9 – For a new political ecology

By Teresa 

The words “economy” and “ecology” come from the same Greek root word, oikos, which means household or home. Over the last 500 years, the economy has gotten quite far from home, and today’s economic system is nothing more than a series of death rituals for destroying our true home, the ecology. What would an economy look like that better fits the needs and budgets of our planet’s limited ecology? What would an economics look like that centers ecological and social care at the global scale? 

Social care and ecological care are deeply intertwined. This is something that has been revealed in the work of countless historians. Our present ecocidal regime is rooted in the trauma created by systematized forms of anti-humanism. 

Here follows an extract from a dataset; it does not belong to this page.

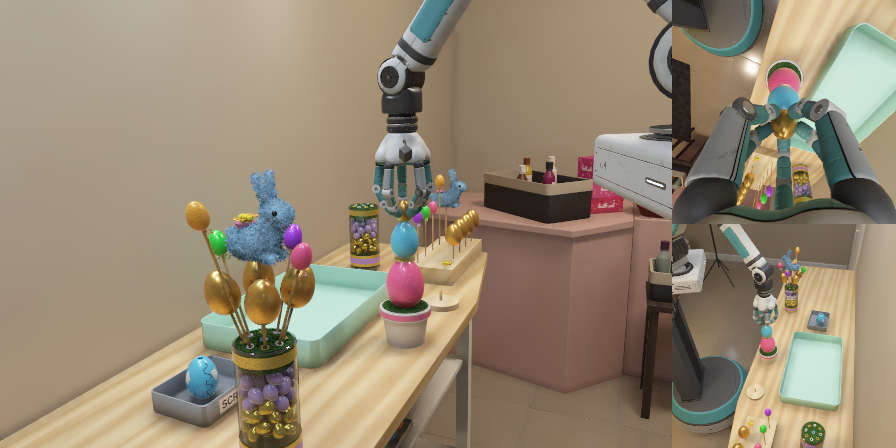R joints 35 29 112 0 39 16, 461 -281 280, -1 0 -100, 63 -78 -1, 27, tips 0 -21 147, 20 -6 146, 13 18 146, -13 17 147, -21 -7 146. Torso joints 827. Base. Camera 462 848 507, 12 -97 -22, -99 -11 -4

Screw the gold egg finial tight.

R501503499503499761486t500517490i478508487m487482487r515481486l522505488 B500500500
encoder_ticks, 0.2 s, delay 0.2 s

As each new form of systemic oppression arises, we are all retraumatized and rendered numb to the ecocide happening all around us. The crypto-aristocrats of capitalism are always inventing new ways to trick us into oppressing each other — transphobia, homophobia, ableism, Sinophobia, racism, Islamophobia, anti-Semitism, classism (especially against the un-housed), settler colonialism, anti-Indigeneity — the list goes on and on. 

Our economic oppressors trick us into fearing the beautiful diversity of the robust human ecology. They constantly seek to invent new ways for us to traumatize each other, to discount each other’s experiences. When we become numb to each other, we become numb to ourselves, and when we lose touch with ourselves, ecocide becomes easy. What level of self-other care would be needed to make ecocide hard again?

Our differences are taproots that bind us to the planet, that weave us into the social ecology in ways as mysterious as life itself. Life is a deeply anarchist impulse that has propelled us all from a lightning strike in a mud puddle five billion years ago, a lightning strike that organized matter into life, that same spark still pulsing through every living thing on this planet.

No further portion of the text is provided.